India’s lithosphere is only half as thick as others which is the reason for its high speed collision with Eurasia.
Fifty million years ago the Indian sub-continent collided with the enormous Eurasian continent with a velocity of about 20 cm/year. With such a high velocity India was the fastest of the former parts of Gondwanaland, according to a report by a team of scientists from the GeoForschungsZentrum Potsdam (GFZ, Germany’s National Lab for Geosciences) and the National Geophysical Research Institute, India, in the 18th October 2007 edition of Nature.
Due to this collision at such high velocities the largest mountain belt on Earth, the Himalayas, was formed, as was the massive Tibetan plateau.
Until 140 million years ago India was part of the supercontinent Gondwanaland. When Gondwanaland broke up, its various parts drifted apart with different velocities. Today these various parts constitute India, Africa, Australia, Antarctica and South America.

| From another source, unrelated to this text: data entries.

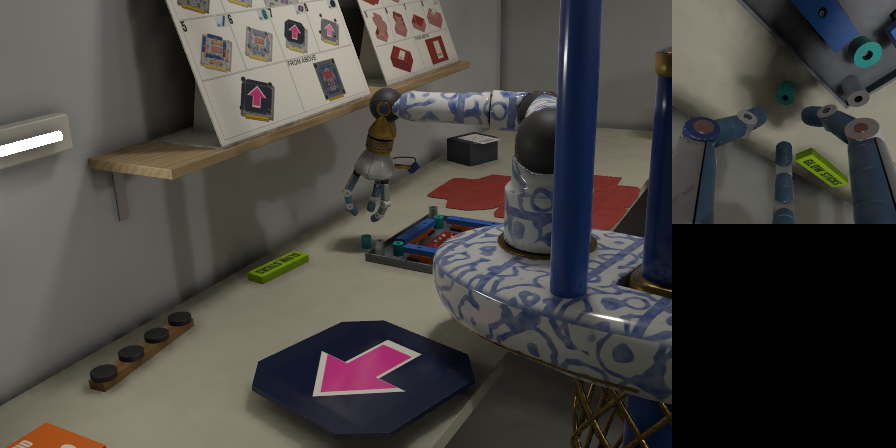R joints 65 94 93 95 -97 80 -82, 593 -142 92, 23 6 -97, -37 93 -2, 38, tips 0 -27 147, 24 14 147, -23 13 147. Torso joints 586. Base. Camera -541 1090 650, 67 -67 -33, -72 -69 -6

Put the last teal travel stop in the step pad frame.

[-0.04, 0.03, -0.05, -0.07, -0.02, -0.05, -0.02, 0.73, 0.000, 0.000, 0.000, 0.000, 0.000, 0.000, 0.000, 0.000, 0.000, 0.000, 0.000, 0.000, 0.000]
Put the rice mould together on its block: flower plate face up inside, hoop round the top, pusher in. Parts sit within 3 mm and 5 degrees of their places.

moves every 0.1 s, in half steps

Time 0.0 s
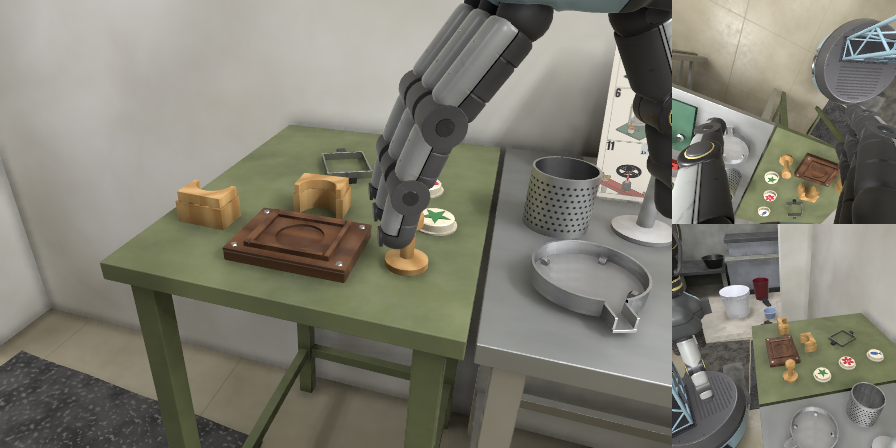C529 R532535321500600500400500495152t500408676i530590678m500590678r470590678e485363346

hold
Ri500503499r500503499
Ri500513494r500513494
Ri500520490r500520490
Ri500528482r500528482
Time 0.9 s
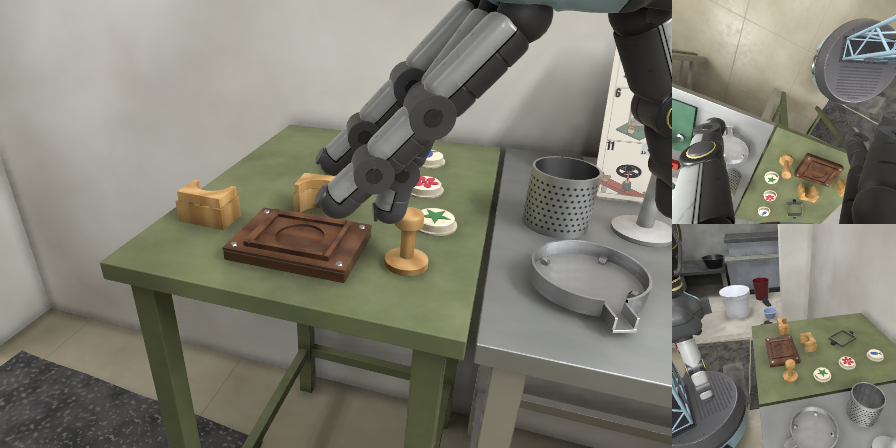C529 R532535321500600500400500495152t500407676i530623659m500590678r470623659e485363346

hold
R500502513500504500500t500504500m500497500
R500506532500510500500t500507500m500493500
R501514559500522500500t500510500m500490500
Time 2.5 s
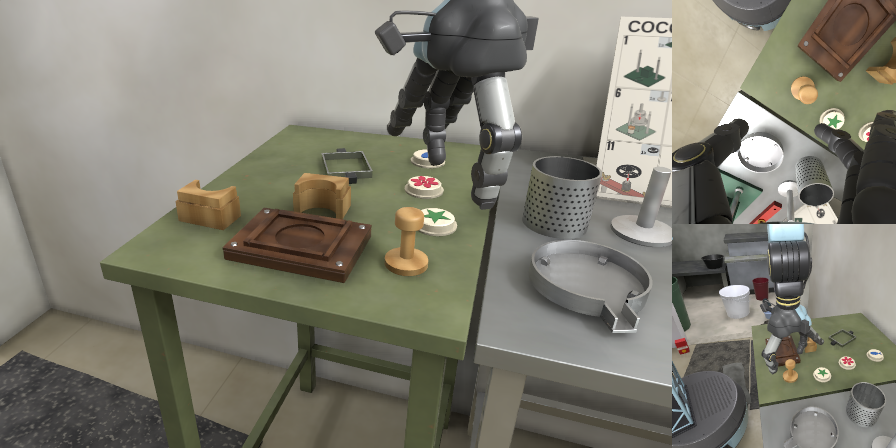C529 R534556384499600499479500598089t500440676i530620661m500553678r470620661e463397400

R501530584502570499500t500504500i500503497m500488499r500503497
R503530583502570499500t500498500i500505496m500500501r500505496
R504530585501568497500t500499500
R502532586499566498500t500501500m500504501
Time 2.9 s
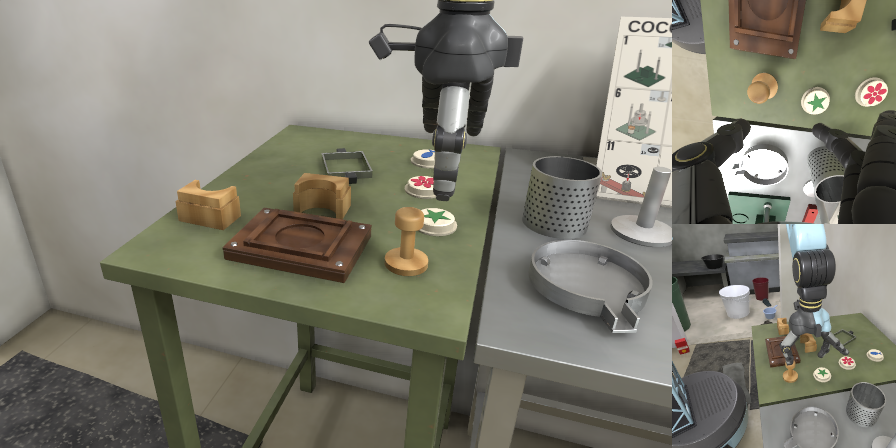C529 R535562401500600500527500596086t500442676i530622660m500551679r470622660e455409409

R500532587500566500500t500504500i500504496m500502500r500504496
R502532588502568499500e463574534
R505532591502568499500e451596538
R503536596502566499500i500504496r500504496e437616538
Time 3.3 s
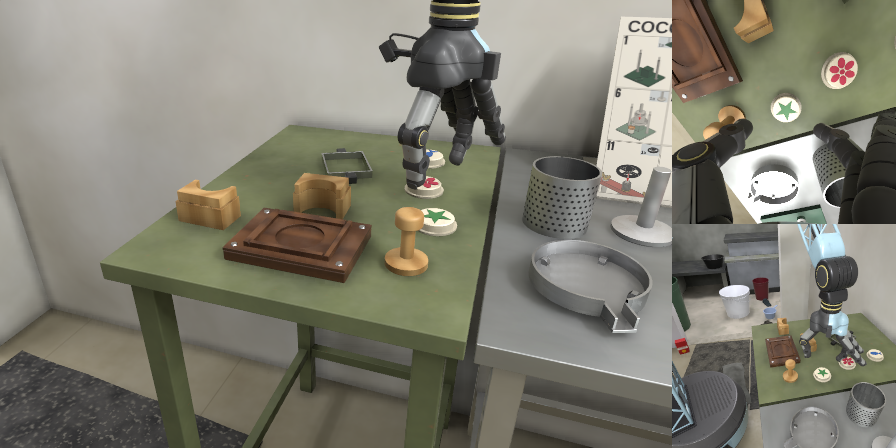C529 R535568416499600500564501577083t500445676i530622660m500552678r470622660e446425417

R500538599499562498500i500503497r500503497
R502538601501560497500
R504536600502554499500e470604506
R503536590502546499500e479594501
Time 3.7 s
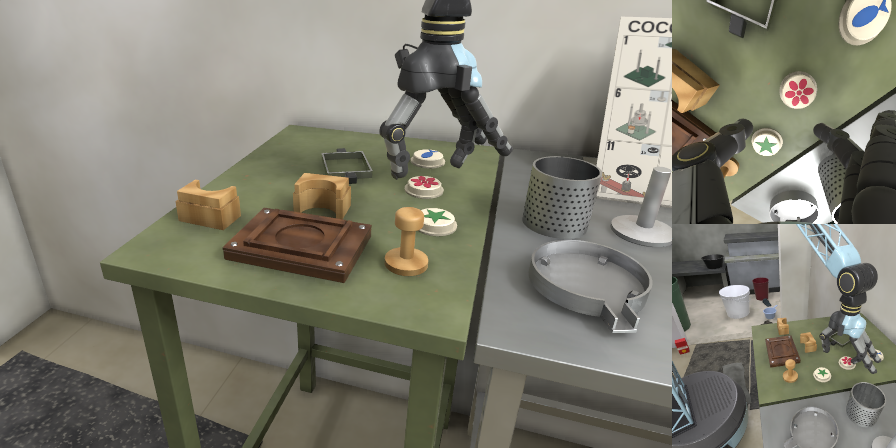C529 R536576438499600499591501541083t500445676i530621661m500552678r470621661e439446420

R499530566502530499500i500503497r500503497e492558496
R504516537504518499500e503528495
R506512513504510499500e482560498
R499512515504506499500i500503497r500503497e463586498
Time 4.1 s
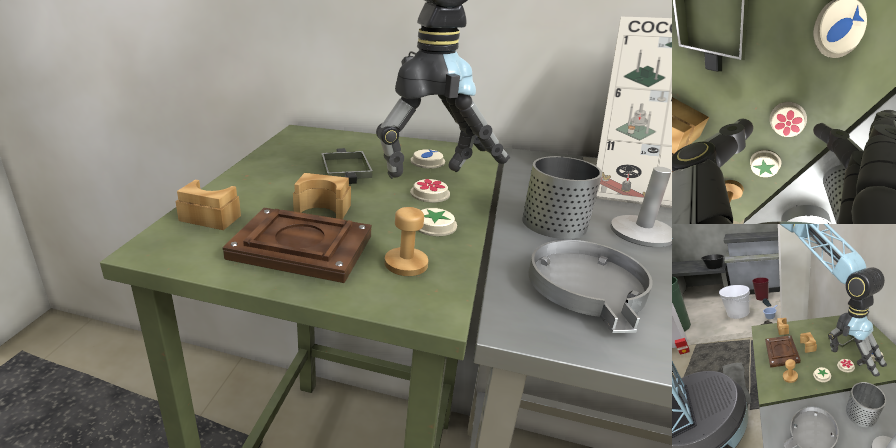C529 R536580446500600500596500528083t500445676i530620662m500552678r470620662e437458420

However, the question which still remained to be answered was why India was quicker and moved much further than the other parts of Gondwanaland.

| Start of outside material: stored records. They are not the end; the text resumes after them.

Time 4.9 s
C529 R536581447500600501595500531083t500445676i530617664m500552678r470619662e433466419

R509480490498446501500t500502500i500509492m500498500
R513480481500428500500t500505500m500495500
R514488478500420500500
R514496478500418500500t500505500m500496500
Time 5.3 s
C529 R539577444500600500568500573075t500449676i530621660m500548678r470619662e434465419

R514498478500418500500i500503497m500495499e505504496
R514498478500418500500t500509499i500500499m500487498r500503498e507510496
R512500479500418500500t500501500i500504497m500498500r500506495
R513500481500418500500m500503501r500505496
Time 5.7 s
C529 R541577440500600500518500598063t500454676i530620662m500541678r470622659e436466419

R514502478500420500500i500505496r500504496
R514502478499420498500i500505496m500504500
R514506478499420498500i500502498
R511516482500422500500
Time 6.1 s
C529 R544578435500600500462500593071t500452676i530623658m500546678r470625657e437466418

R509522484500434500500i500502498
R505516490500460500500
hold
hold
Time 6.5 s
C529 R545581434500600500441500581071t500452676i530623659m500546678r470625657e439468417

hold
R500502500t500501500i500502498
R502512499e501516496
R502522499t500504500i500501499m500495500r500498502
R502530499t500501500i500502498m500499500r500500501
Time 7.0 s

A new seismological method for determining the thickness of the present-day lithospheric plates with more precision than before has been developed at GFZ Potsdam. With this method the team of researchers has found that the Indian plate is only about 100 km thick, whereas the other parts of Gondwanaland are about 200 km thick and thus about twice as thick as India.
The reason for the break up of Gondwanaland was a mantle plume that heated the supercontinent from below, thereby causing it to break. This plume may have melted the lower part of the Indian sub-continent away, thus allowing India to move faster and further than the other parts.